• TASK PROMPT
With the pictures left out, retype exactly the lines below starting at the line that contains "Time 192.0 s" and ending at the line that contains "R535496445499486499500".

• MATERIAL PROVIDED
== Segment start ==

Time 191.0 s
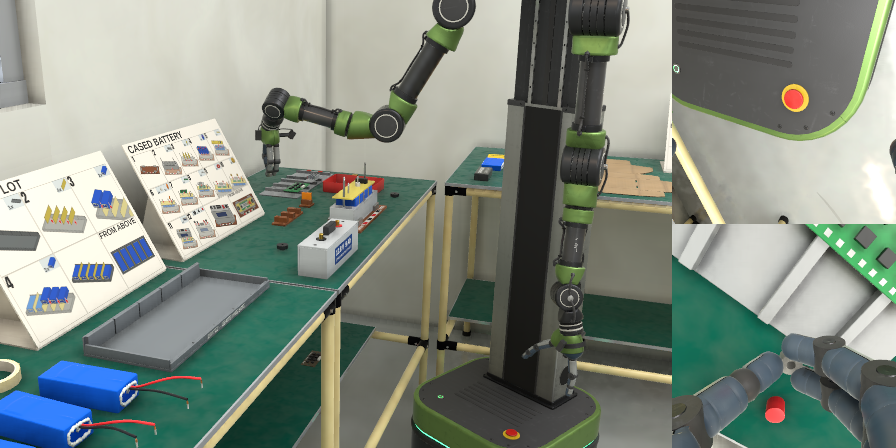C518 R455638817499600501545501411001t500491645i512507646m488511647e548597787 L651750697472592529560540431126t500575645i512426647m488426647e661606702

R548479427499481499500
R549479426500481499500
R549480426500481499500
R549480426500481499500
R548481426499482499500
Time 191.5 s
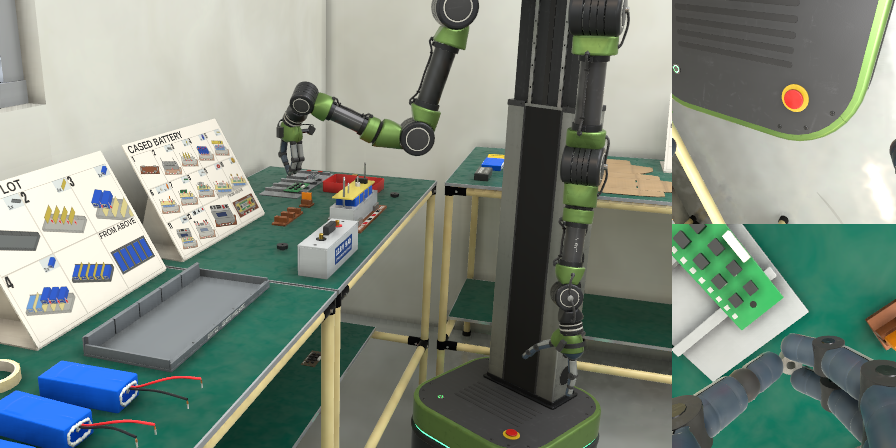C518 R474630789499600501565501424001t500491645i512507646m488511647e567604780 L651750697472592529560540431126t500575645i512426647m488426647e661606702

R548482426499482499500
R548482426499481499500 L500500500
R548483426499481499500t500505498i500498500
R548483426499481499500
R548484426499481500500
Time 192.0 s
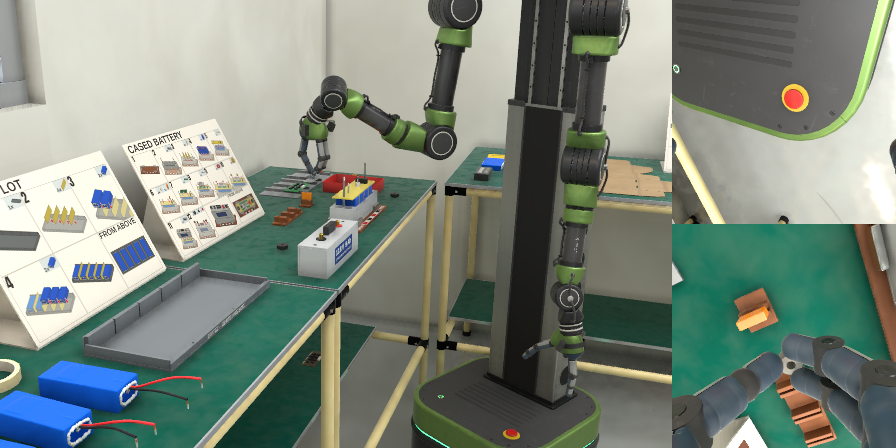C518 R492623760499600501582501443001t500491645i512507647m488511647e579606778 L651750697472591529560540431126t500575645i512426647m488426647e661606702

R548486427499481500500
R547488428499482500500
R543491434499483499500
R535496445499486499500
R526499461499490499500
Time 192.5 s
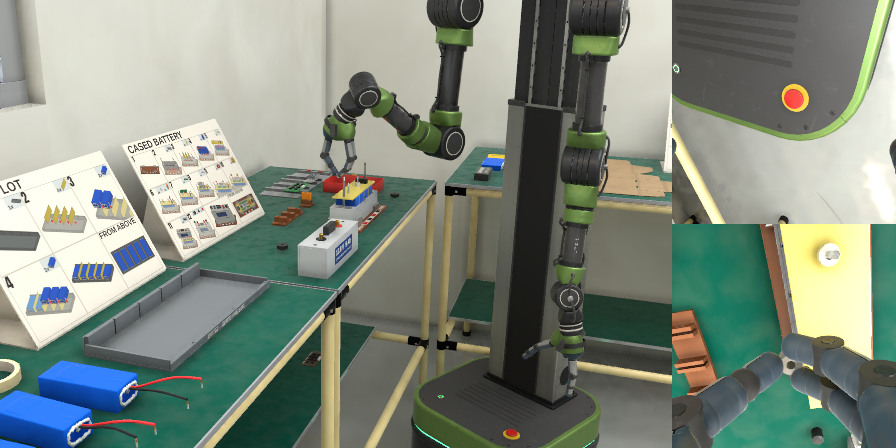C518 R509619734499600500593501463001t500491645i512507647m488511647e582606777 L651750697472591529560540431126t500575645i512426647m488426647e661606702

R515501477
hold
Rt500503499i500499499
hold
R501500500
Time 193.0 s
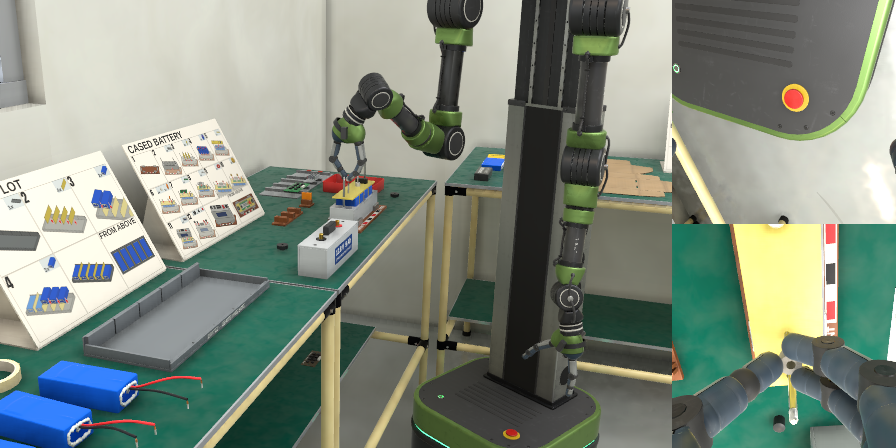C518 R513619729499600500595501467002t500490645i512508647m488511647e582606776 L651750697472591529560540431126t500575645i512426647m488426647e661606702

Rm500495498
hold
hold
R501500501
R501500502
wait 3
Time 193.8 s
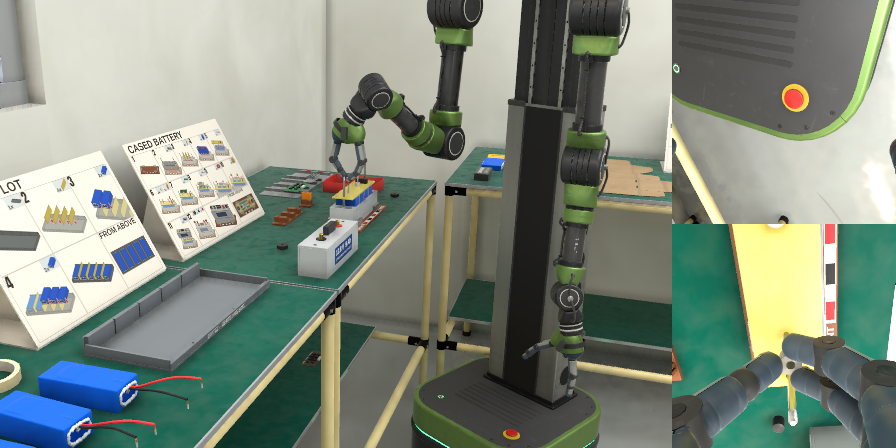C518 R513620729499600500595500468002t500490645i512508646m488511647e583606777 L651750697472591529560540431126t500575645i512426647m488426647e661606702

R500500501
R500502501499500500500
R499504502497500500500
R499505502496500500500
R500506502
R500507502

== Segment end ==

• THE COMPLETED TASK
Time 192.0 s
C518 R492623760499600501582501443001t500491645i512507647m488511647e579606778 L651750697472591529560540431126t500575645i512426647m488426647e661606702

R548486427499481500500
R547488428499482500500
R543491434499483499500
R535496445499486499500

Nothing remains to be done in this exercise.